After creating my database and tables, I set up my DTS job:

My steps were...

  1. To create a data source for your CSV file, either click and drag the circled icon to the workspace, or double-click it...
  2. A new widow will appear. Fill in the New Connection Box with a meaningful title, and in the Data Source drop-down box, select Text File (Source). Next to the File Name box, browse to the location of your CSV file, and click OK.
  3. The Text File Properties window appears. The option Delimited should be selected, with File Type being ANSI, Row Delimeter is {CR}{LF} and the Text Qualifier of Double Quote {"}. Change these as they suit your environment. There is also an option to skip rows, and to inform the processor that the first row contains column names.

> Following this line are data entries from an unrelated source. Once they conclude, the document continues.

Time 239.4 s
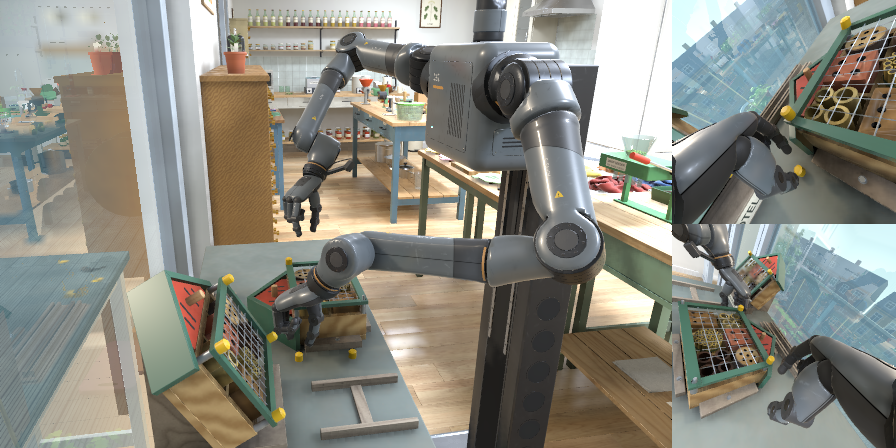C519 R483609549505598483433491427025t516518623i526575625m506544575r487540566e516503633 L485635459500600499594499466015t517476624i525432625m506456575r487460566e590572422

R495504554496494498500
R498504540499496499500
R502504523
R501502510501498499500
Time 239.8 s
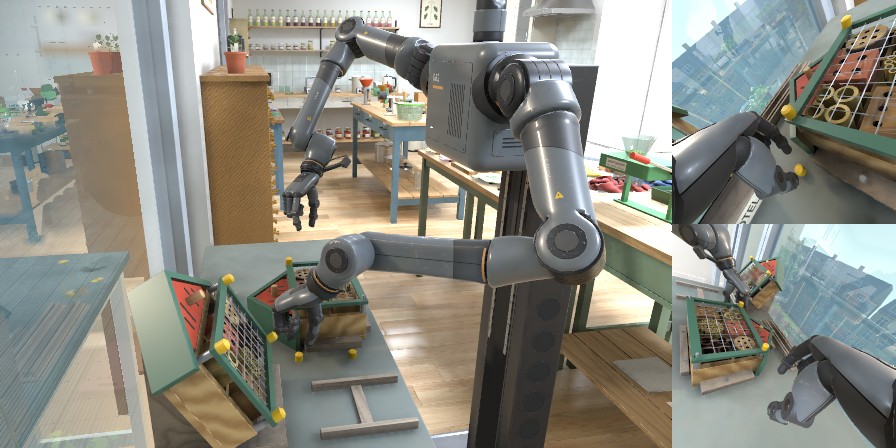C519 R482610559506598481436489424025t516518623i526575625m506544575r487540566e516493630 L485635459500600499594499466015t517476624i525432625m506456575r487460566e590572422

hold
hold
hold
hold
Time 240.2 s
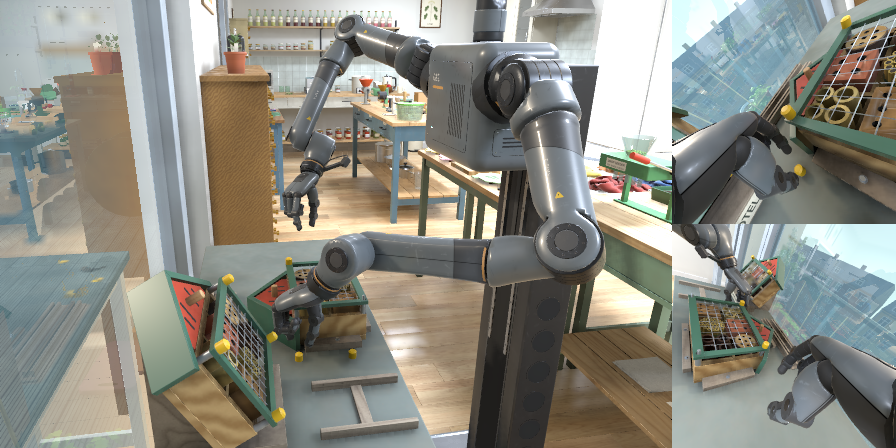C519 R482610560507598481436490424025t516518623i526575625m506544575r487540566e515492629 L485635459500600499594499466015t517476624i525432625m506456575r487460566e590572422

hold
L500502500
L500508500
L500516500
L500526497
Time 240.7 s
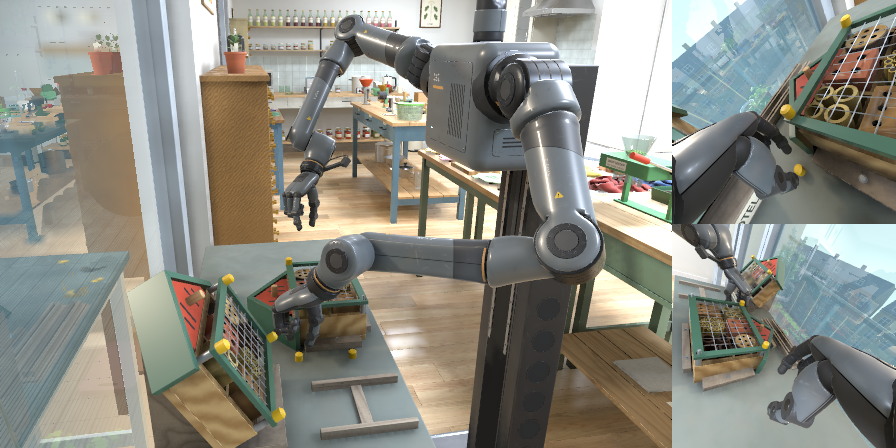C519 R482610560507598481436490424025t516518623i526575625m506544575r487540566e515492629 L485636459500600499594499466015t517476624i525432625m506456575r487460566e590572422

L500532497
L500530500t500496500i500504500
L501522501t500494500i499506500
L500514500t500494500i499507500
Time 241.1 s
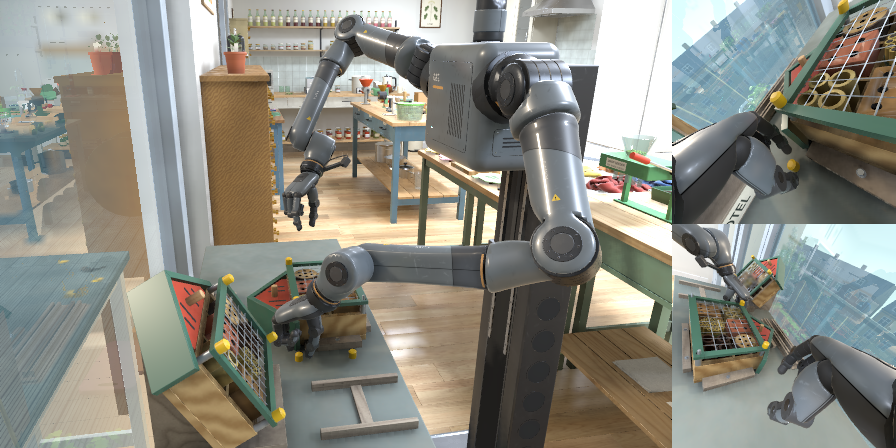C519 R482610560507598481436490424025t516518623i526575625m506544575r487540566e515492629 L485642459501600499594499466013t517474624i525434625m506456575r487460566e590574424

This comes handy in later steps. Clicking Next reveals your data, as it will appear during the transformation process. If this is not correct, click the back button and change it. Otherwise, click finish, and OK.
  4. You should now have an icon on the workspace that represents what we just created. Next, lets create the database connection object. As before, either drag and drop the MS OLE DB Provider for SQL Server object to the workspace, or double-click it to have one added. The easiest method is to right-click the workspace, and select "Add Connection". The default is the one we need.
  5. Give the new connection name something meaningful, choose your environments server and authentication method, and your database. Click OK.
  6. Right-Click the workspace, select Add Task, Transform Data Task. This changes your icon to this:
  7. Click on your Text data source to select it as your data source. The cursor will then change to a "Select Destination....", so select your DB connection next. A line appears between your sources, indicating the flow of data. Double-click that Data Transform Task.
  8. Again, give this task a meaningful title. Click the Destination tab.
  9. Select the table you'd like this data pushed to. Click the Transformations Tab.
  10. This is where most of the work is performed. You can see from the screenshot, that my fields don't map up, because I created an indexed field called ID. Probably didn't need it, but as my memory tried to recall what I'd learned in DBA classes, it was wise to have one... For each link, highlight it, and click the Edit button above. The next window that appears lets you set the source and destination fields. Make sure they match what you'd like, and click OK to save the results. In my environment I need to clear out all fields before inputting the new ones, and delete the source CSV files when finished.
  11. Right-Click the workspace, Add Task, Execute SQL Task. Give it a meaningful name, and in my case, truncate table my_tableofdata; in the SQL Statement box was enough to get the job done.
  12. Now to ensure this is performed before all other tasks. Right-Click the Transform Data Task you created earlier (the arrow pointing from data source to data destination).
  13. Select workflow properties. Click New. From the Source Step drop-down, select your Execute SQL Task. Now you can see why I suggested using meaningful names for these different objects... ;). Leave the Precedence set to Success. This ensures that the import of data only occurs when the truncate finishes successfully. A white/green striped arrow appears, pointing from the SQL command to the Text Data source.
  14. The last step is to add an Execute Process task. Right-Click the workspace, select Add Task, and then Execute Process.
  15. Give it a meaningful name, and in my case, the command is %COMSPEC% (cmd.exe, or the Windows Environment Variable that points to the Command Interpreter), with the arguments /C del C:\Path\To\Mfile.CSV.
  16. The last step in this is to create a Workflow object that fires when my Transformation of data occurs successfully.
Keep in mind, that this was all done by a NON-DBA, and a noob. I only posted this for those of you that might find it helpful, and hope that others with more experience (most, compared to me) can point out some time-saving and helpful hints that I can learn from.

1 comment:

The Health Care IT Group said...

Great article John, very informative and well written. I am very glad to see more of these examples of knowledge sharing in the healthcare technology market.